= Crisis on Conshelf Ten =

1975 science fiction novel by Monica Hughes

First edition
(publ.Hamish Hamilton)

Crisis on Conshelf Ten is a science fiction novel written by Monica Hughes for young adults, published in 1975. It was her debut sci-fi novel.

==Plot summary==
Kepler Masterman, a 15‑year‑old raised on the Moon, travels to Earth with his father—the Moon Governor—who is attending a UN summit to seek better treatment for lunar colonists. Struggling with Earth’s stronger gravity, Kepler faints frequently and suffers nosebleeds. To help him adjust and train in a lighter environment, Kepler’s father sends him to live in the undersea colony Conshelf Ten with his aunt and uncle. There he reconnects with his cousin Jon and meets Hilary, Jon’s girlfriend.
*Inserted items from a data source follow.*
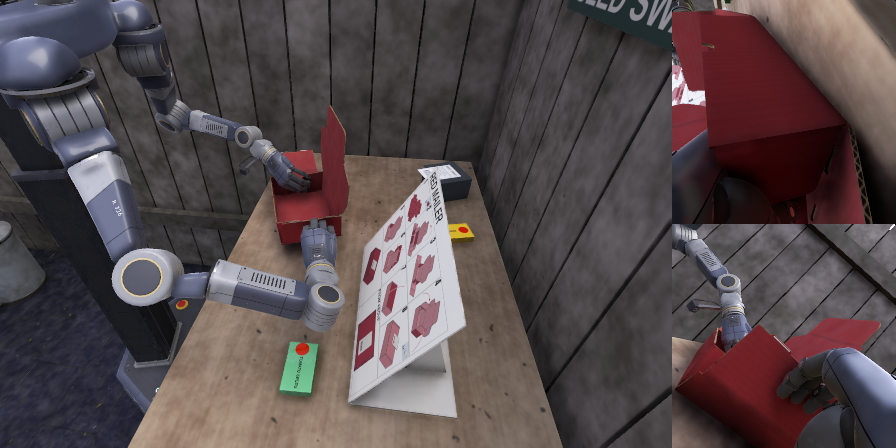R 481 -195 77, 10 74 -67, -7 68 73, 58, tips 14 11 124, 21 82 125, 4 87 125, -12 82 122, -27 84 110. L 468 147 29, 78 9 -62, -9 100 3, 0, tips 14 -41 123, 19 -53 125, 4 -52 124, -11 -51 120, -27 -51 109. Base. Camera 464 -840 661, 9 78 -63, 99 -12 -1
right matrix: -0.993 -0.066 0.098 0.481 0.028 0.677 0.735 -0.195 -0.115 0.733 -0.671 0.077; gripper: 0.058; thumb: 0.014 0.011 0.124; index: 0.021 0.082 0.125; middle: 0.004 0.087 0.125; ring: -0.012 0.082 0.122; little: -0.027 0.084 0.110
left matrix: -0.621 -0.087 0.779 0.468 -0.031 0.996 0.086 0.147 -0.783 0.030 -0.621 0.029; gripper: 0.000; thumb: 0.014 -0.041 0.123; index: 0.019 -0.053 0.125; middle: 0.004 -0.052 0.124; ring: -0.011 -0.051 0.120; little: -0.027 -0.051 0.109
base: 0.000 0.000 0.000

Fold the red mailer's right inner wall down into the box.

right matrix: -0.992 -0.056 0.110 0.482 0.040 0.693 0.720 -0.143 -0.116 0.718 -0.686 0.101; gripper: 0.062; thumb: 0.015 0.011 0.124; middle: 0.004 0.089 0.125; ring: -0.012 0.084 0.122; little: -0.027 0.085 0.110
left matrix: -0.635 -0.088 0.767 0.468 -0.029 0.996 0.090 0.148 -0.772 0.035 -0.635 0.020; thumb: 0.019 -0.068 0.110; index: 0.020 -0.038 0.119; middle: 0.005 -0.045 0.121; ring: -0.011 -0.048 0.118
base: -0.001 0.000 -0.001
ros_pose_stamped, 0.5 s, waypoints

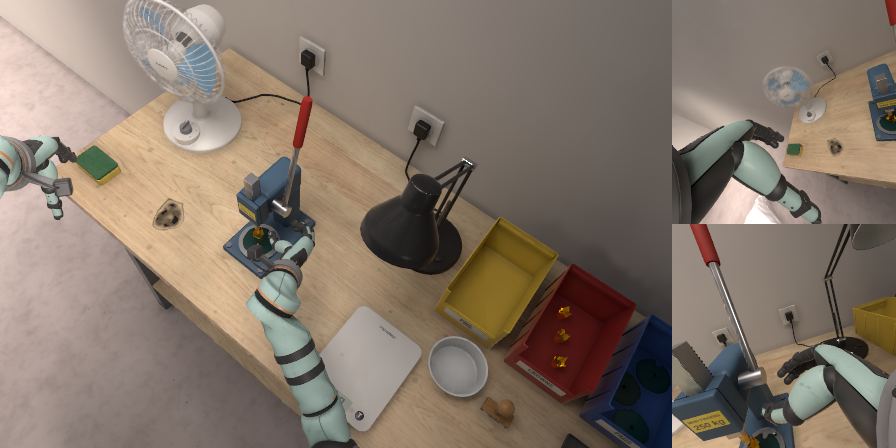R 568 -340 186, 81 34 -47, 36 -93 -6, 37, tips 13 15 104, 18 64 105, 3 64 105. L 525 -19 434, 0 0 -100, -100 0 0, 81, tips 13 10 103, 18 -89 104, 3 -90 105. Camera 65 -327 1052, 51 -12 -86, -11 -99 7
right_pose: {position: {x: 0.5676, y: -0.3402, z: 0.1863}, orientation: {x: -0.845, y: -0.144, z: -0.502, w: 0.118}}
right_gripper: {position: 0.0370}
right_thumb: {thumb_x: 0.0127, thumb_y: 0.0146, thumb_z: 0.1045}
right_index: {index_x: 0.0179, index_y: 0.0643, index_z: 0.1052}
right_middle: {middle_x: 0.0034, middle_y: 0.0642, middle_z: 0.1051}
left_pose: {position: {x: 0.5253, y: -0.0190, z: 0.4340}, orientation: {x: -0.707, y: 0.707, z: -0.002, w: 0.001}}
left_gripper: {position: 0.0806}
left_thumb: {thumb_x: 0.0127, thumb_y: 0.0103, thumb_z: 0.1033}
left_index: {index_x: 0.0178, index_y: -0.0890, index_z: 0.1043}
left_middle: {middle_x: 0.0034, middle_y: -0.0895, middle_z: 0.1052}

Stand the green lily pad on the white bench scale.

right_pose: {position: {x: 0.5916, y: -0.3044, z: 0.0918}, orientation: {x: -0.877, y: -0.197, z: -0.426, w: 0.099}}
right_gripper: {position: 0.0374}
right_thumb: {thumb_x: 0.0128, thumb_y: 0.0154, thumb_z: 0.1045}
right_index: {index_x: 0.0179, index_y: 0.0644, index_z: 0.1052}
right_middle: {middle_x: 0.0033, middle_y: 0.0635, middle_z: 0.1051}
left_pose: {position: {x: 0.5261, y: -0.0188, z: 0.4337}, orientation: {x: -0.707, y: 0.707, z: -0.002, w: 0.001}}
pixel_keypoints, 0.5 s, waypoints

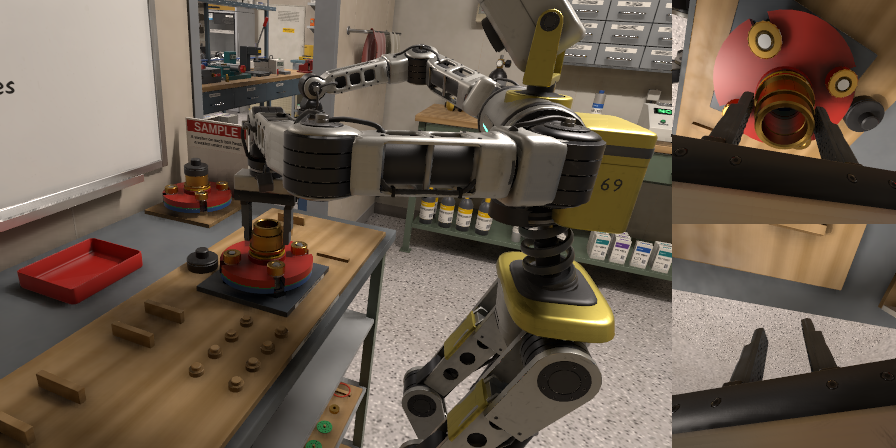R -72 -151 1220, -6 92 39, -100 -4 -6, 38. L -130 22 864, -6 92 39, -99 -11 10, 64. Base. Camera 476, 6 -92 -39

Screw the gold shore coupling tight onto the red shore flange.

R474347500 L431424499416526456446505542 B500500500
Conshelf Ten appears well-run at first—built around kelp harvesting and controlled aquaculture—but Kepler soon realizes it's suffering earnestly under exploitation by land-based governments and corporate entities. The Moon itself endures a similar colonial relationship, relying heavily on Earth without self-sufficiency. Kepler uncovers a small movement of “gillmen,” humans surgically altered to live underwater (gillers). These individuals are marginalized and largely hidden by the colony.

Facing persistent injustice, Hilary and the gillers begin a campaign of sabotage and violent action. Kepler sympathizes with their cause, yet fears their methods could wreck not only the colonies but also undermine his father’s diplomatic mission. Amid growing unrest, Kepler is framed for acts of environmental sabotage that threaten the colony’s food source. Now, besides clearing his name, he must navigate the tension between supporting just reform and stopping destructive violence.

Facing serious personal risk, Kepler works to expose the exploitative systems and avert wider conflict. The novel explores themes such as colonialism, resource abuse, political activism vs. violent resistance, communication breakdown, and the ethical dimensions of human transformation.